Mirzaei Mohammad, Behzadi Mansoureh
Shahid Bahonar University of Kerman, Department of Chemistry, Kerman, Iran.
J AOAC Int. 2013 Mar-Apr;96(2):441-6. doi: 10.5740/jaoacint.11-105.
A simple and rapid dispersive liquid-liquid microextraction based on solidification of floating organic drop method prior to flame atomic absorption spectrometry was developed for preconcentration and determination of copper. In this technique, simultaneous complex formation and extraction was performed with rapid injection of a mixture containing ethanol, 1-undecanol, and 1-(2-pyridylazo)-2-naphthol into a water sample spiked with Cu(II).
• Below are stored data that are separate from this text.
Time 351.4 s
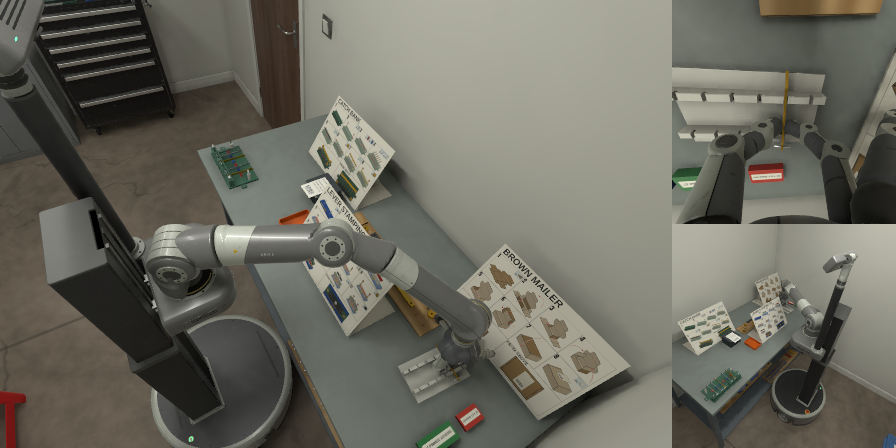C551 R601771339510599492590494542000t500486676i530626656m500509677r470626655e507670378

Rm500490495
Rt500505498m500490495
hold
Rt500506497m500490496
After centrifugation, the test tube was cooled in an ice bath, and solidified extract transferred into a conical vial. Finally, it was dissolved into ethanol and copper concentration was determined. Some effective parameters of extraction and complex formation, such as extraction and disperser solvent type and volume, pH, concentration of the chelating agent, salt effect, and extraction time, were optimized. Under the optimum conditions, the calibration graph was linear in the range of 0.50 ng/mL to 0.30 microg/mL, with an LOD of 0.16 ng/mL. The RSD for 10 replicate measurements of 50.0 ng/mL of copper was +/- 1.4%. Two certified reference materials were analyzed, and the determined values were in good agreement with the certified values.
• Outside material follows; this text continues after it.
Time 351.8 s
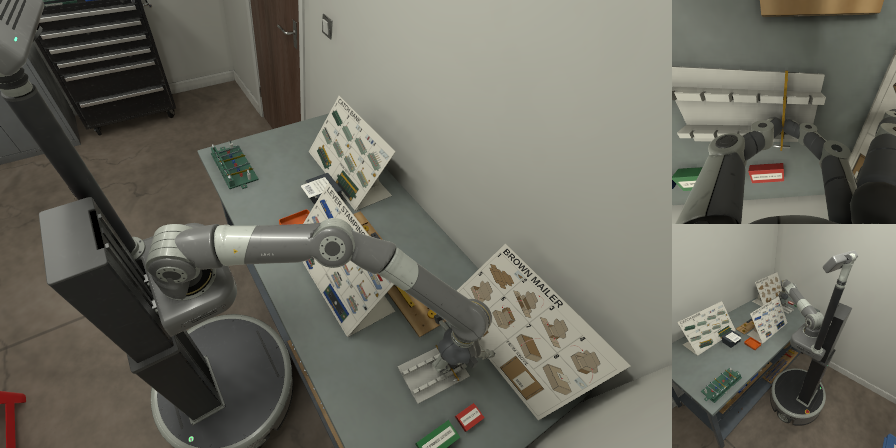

建立了一种基于漂浮有机滴固化法的简单快速分散液液微萃取方法,用于火焰原子吸收光谱法之前对铜的预富集和测定。在该技术中,将含有乙醇、1-十一醇和1-(2-吡啶偶氮)-2-萘酚的混合物快速注入加有Cu(II)的水样中,同时进行络合物形成和萃取。离心后,将试管在冰浴中冷却,固化的萃取物转移至锥形瓶中。最后,将其溶解于乙醇中并测定铜的浓度。对萃取和络合物形成的一些有效参数,如萃取剂和分散剂的类型及体积、pH值、螯合剂浓度、盐效应和萃取时间进行了优化。在最佳条件下,校准曲线在0.50 ng/mL至0.30 μg/mL范围内呈线性,检出限为0.16 ng/mL。对50.0 ng/mL的铜进行10次重复测量的相对标准偏差为±1.4%。分析了两种有证标准物质,测定值与认定值吻合良好。